I've tried to use a local LLM on an M4 Pro machine and it's quite painful. Not s...

atwrk · 2026-03-03T14:40:17 1772548817

Local LLM inference is all about memory bandwidth, and an M4 pro only has about the same as a Strix Halo or DGX Spark. That's why the older ultras are popular with the local LLM crowd.

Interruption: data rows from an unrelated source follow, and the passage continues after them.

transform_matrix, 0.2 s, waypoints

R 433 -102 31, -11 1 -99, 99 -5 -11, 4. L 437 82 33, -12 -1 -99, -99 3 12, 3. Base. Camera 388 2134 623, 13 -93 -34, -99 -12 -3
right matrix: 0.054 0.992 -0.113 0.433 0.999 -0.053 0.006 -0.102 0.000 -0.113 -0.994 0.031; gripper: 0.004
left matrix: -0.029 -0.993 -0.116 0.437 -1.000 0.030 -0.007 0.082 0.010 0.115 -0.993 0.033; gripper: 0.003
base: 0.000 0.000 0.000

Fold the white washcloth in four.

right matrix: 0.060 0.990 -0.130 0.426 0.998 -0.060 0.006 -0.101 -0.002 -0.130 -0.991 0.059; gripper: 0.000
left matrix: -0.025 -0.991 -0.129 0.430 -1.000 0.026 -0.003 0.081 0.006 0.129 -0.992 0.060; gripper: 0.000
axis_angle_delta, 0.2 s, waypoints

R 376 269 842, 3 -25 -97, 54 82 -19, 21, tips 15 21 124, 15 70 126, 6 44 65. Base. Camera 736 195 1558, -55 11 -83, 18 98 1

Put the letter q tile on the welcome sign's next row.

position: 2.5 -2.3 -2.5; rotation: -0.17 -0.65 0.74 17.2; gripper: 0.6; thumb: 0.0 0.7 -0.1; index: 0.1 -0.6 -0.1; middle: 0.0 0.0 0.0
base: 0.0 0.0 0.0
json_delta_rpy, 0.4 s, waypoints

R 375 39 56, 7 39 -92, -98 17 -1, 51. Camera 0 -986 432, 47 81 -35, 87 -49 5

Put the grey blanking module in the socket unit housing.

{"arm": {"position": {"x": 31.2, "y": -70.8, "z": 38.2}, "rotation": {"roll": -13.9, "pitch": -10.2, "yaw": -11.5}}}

usagisushi · 2026-03-03T17:05:38 1772557538

Qwen 3.5 35B-A3B and 27B have changed the game for me. I expect we'll see something comparable to Sonnet 4.6 running locally sometime this year.

OtomotO · 2026-03-03T23:32:14 1772580734

This would be an absolute game changer for me. I am dictating this text now on a local model and I think this is the way to go. I want to have everything locally. I'm not opposed to AI in general or LLMs in general, but I think that sending everything over the pond is a no-go. And even if it were European, I still wouldn't want to send everything to some data center and so on. So I think this is a good, it would be a good development and I think I would even buy an Apple device for the first time since the iPod just for that.

prettyblocks · 2026-03-03T21:25:03 1772573103

Could be, but it likely won't be able to support the massive context window required for performance on par with sonnet 4.6

freeone3000 · 2026-03-03T14:53:48 1772549628

I’m super happy with it for embedding, image recog, and semantic video segmentation tasks.

giancarlostoro · 2026-03-03T14:36:36 1772548596

What are the other specs and how's your setup look? You need a minimum of 24GB of RAM for it to run 16GB or less models.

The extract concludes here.